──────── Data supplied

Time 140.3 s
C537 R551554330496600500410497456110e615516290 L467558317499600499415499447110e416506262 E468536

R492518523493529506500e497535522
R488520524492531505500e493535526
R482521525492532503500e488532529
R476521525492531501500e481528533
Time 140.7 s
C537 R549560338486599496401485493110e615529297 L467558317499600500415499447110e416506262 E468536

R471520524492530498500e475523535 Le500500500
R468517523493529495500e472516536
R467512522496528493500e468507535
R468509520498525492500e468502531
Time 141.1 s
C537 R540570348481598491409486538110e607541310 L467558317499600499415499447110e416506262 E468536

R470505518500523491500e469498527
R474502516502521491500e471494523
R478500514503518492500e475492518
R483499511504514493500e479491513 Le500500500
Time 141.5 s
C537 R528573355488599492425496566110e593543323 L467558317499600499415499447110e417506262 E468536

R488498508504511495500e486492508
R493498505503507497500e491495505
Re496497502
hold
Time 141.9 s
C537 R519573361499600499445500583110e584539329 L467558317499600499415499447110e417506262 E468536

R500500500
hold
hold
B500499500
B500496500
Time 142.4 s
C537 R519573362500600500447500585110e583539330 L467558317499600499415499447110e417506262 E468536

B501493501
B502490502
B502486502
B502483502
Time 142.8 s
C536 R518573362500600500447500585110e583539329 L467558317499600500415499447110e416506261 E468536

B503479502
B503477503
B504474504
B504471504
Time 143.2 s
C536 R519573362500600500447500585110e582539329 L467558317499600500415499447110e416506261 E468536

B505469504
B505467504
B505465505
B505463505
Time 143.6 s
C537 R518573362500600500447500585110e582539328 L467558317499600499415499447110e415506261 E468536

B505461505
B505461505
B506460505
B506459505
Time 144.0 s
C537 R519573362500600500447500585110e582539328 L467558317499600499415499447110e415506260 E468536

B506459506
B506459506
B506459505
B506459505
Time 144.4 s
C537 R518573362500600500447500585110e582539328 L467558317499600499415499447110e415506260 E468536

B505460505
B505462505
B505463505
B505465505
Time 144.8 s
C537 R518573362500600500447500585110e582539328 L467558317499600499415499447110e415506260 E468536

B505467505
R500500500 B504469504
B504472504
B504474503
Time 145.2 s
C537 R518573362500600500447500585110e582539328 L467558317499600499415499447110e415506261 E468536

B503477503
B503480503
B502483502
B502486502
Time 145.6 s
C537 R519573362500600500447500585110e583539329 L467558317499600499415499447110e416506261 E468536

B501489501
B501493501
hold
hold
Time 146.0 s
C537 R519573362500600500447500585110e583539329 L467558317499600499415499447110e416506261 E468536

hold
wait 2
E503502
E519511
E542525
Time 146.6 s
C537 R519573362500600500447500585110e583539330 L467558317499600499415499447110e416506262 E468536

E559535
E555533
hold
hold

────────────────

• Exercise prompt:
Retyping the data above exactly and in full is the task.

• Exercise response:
Time 140.3 s
C537 R551554330496600500410497456110e615516290 L467558317499600499415499447110e416506262 E468536

R492518523493529506500e497535522
R488520524492531505500e493535526
R482521525492532503500e488532529
R476521525492531501500e481528533
Time 140.7 s
C537 R549560338486599496401485493110e615529297 L467558317499600500415499447110e416506262 E468536

R471520524492530498500e475523535 Le500500500
R468517523493529495500e472516536
R467512522496528493500e468507535
R468509520498525492500e468502531
Time 141.1 s
C537 R540570348481598491409486538110e607541310 L467558317499600499415499447110e416506262 E468536

R470505518500523491500e469498527
R474502516502521491500e471494523
R478500514503518492500e475492518
R483499511504514493500e479491513 Le500500500
Time 141.5 s
C537 R528573355488599492425496566110e593543323 L467558317499600499415499447110e417506262 E468536

R488498508504511495500e486492508
R493498505503507497500e491495505
Re496497502
hold
Time 141.9 s
C537 R519573361499600499445500583110e584539329 L467558317499600499415499447110e417506262 E468536

R500500500
hold
hold
B500499500
B500496500
Time 142.4 s
C537 R519573362500600500447500585110e583539330 L467558317499600499415499447110e417506262 E468536

B501493501
B502490502
B502486502
B502483502
Time 142.8 s
C536 R518573362500600500447500585110e583539329 L467558317499600500415499447110e416506261 E468536

B503479502
B503477503
B504474504
B504471504
Time 143.2 s
C536 R519573362500600500447500585110e582539329 L467558317499600500415499447110e416506261 E468536

B505469504
B505467504
B505465505
B505463505
Time 143.6 s
C537 R518573362500600500447500585110e582539328 L467558317499600499415499447110e415506261 E468536

B505461505
B505461505
B506460505
B506459505
Time 144.0 s
C537 R519573362500600500447500585110e582539328 L467558317499600499415499447110e415506260 E468536

B506459506
B506459506
B506459505
B506459505
Time 144.4 s
C537 R518573362500600500447500585110e582539328 L467558317499600499415499447110e415506260 E468536

B505460505
B505462505
B505463505
B505465505
Time 144.8 s
C537 R518573362500600500447500585110e582539328 L467558317499600499415499447110e415506260 E468536

B505467505
R500500500 B504469504
B504472504
B504474503
Time 145.2 s
C537 R518573362500600500447500585110e582539328 L467558317499600499415499447110e415506261 E468536

B503477503
B503480503
B502483502
B502486502
Time 145.6 s
C537 R519573362500600500447500585110e583539329 L467558317499600499415499447110e416506261 E468536

B501489501
B501493501
hold
hold
Time 146.0 s
C537 R519573362500600500447500585110e583539329 L467558317499600499415499447110e416506261 E468536

hold
wait 2
E503502
E519511
E542525
Time 146.6 s
C537 R519573362500600500447500585110e583539330 L467558317499600499415499447110e416506262 E468536

E559535
E555533
hold
hold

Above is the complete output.